Stocker du dioxyde de carbone concentré sous un immeuble résidentiel est inquiétant, car "dans le cas du Mississippi, les gens ne vivaient pas juste au-dessus", a déclaré Rogers-Wright. "Nous parlons de grands bâtiments ici à New York. Les risques sont donc inconnus, mais ils sont certainement apparents."

Il y a aussi un risque de fuites, a-t-il dit, si un camion transportant du dioxyde de carbone devait avoir un accident.

Les partisans de la technologie de capture du carbone répondent qu'il existe des garanties pour empêcher de tels scénarios. La technologie de capture du carbone installée dans l'appartement de Manhattan, a déclaré Asparro, a été autorisée par plusieurs agences municipales.

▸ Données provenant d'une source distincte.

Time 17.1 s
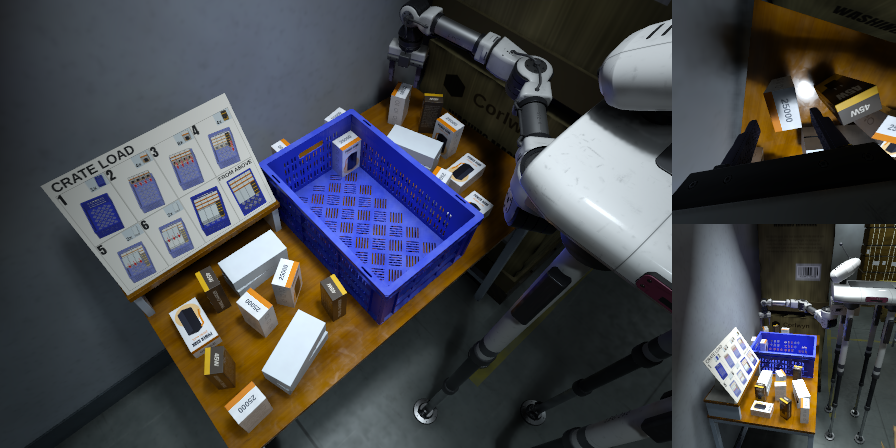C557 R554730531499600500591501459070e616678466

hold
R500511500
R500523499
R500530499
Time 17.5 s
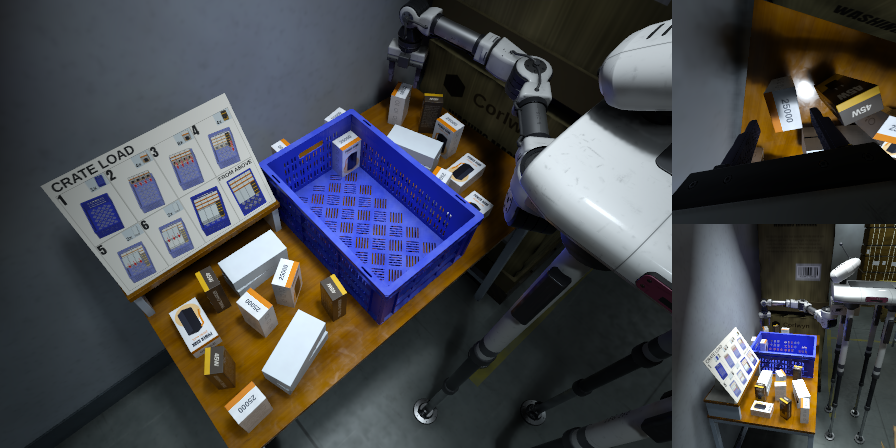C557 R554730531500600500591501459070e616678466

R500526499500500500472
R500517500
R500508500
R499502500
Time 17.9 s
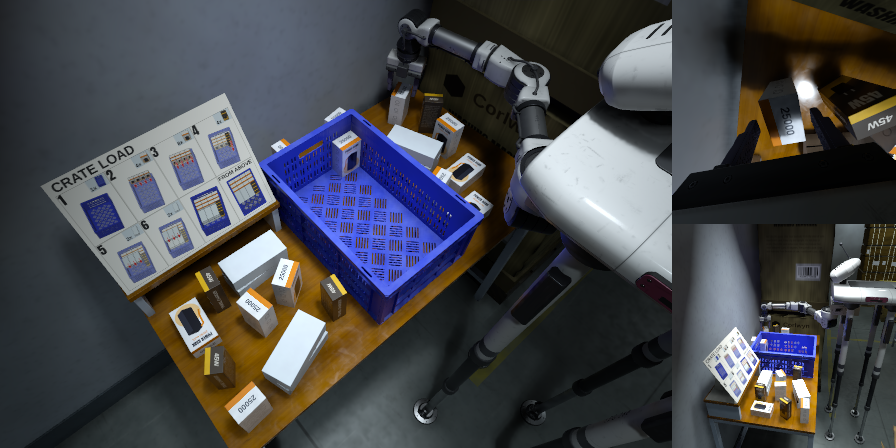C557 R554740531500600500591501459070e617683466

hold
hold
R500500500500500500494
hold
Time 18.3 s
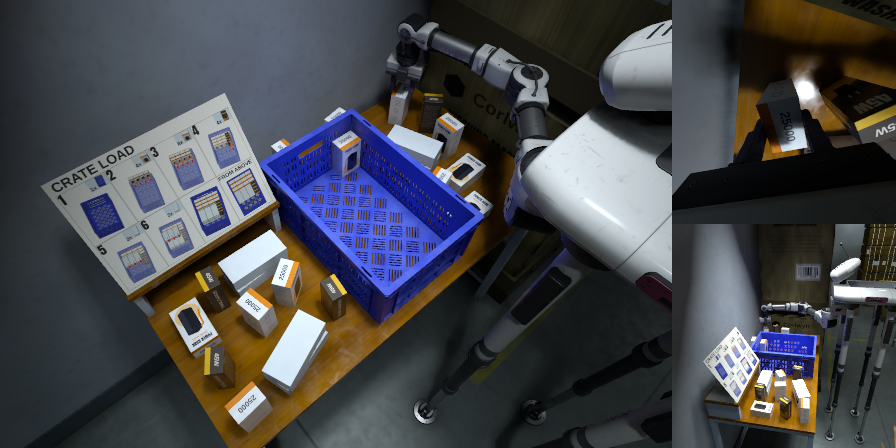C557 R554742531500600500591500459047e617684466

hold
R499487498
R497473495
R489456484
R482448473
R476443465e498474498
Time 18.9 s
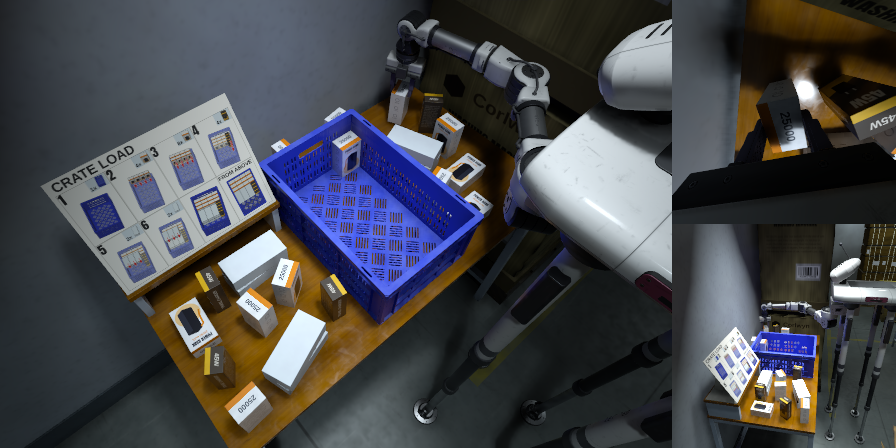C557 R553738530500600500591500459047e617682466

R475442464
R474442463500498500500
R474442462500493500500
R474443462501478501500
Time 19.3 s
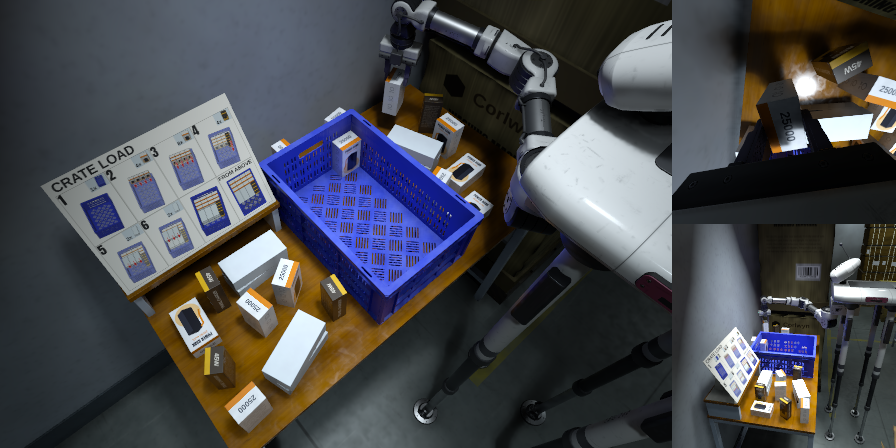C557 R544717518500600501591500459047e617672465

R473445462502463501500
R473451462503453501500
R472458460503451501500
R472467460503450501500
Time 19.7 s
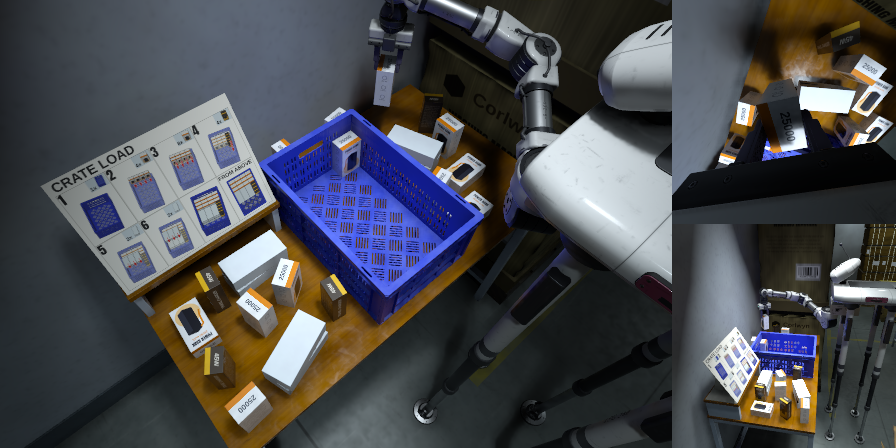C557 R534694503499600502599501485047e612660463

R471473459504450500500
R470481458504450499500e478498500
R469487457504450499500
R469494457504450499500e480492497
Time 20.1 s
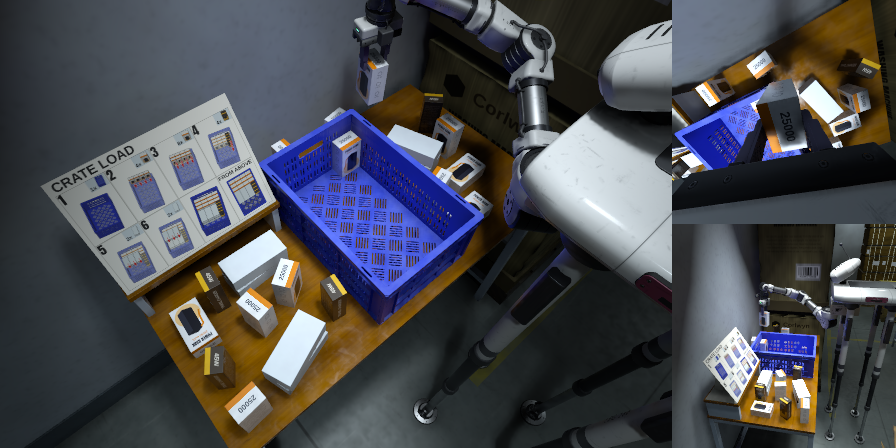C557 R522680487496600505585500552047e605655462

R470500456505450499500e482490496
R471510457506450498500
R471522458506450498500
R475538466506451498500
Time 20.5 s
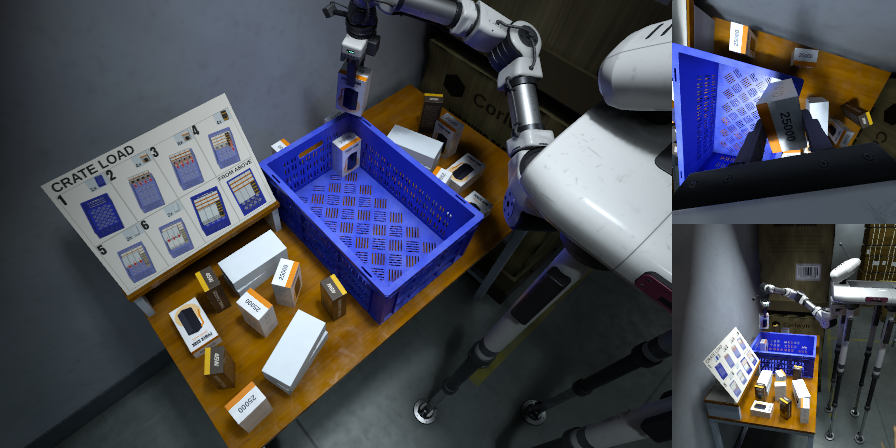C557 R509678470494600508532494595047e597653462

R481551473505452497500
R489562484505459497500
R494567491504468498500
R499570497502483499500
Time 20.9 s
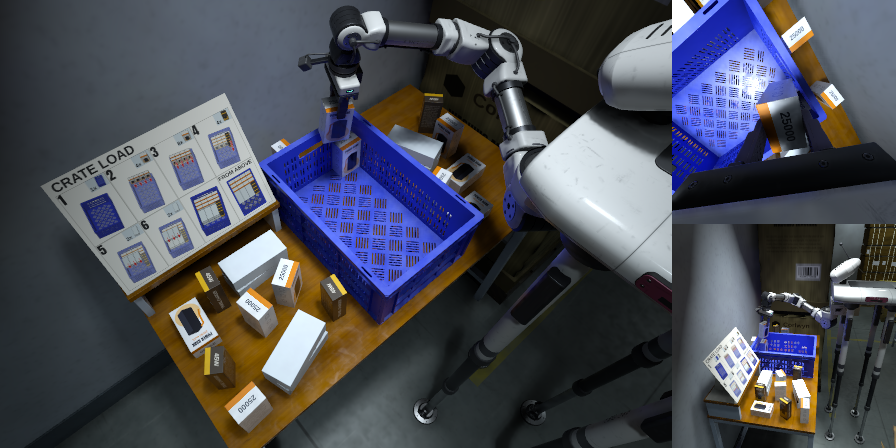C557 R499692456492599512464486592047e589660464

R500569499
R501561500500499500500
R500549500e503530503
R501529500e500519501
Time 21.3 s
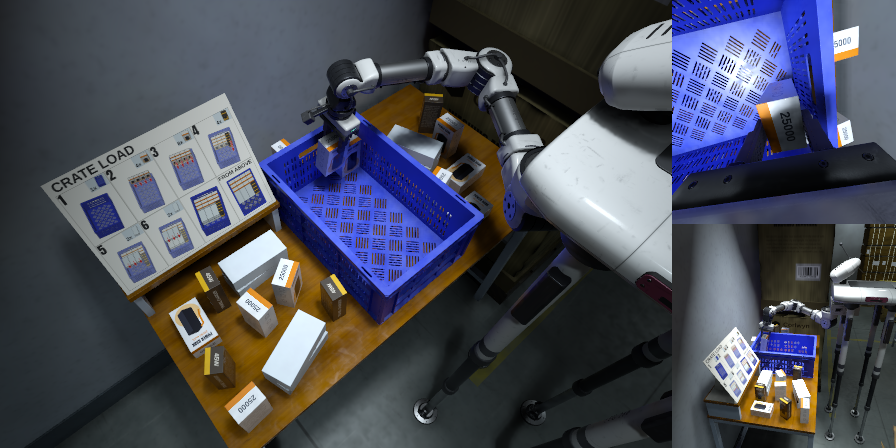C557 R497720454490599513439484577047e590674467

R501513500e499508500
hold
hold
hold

"Nous avons du dioxyde de carbone partout dans les villes", a-t-il ajouté. "Hôpitaux, restaurants, brasseries - tous utilisent du dioxyde de carbone. Et cela se fait de manière assez sûre et gérable."

Nelson, le géochimiste de Columbia, qui a également lancé une entreprise de capture de carbone, affirme que le stockage du gaz naturel dans les sous-sols est plus dangereux que le stockage du dioxyde de carbone, et de nombreuses personnes acceptent les risques posés par le gaz naturel.

Le plus grand défi, selon les partisans, est de mettre à l'échelle cette solution et d'autres suffisamment rapidement pour faire une différence dans le changement climatique.

C'est pourquoi les partisans disent que de nombreuses solutions devraient être déployées à la fois.

De retour à Manhattan, alimenter l'immeuble entièrement avec de l'électricité renouvelable n'est pas encore possible car le service public local n'a pas assez d'énergie renouvelable pour vendre à tous les clients de New York, a déclaré Londres.

Et "avec le solaire, vous avez besoin d'une empreinte plus importante que ce que nous avons dans un bâtiment comme celui-ci", a-t-il ajouté.

Londres a déclaré qu'il souhaitait acheter de l'électricité à partir de parcs éoliens une fois qu'elle serait plus largement disponible.

Mais "cela va prendre beaucoup de temps, donc je ne pense pas que nous ayons le luxe de rester assis", a-t-il déclaré. "Nous pouvons réduire nos émissions en attendant cela."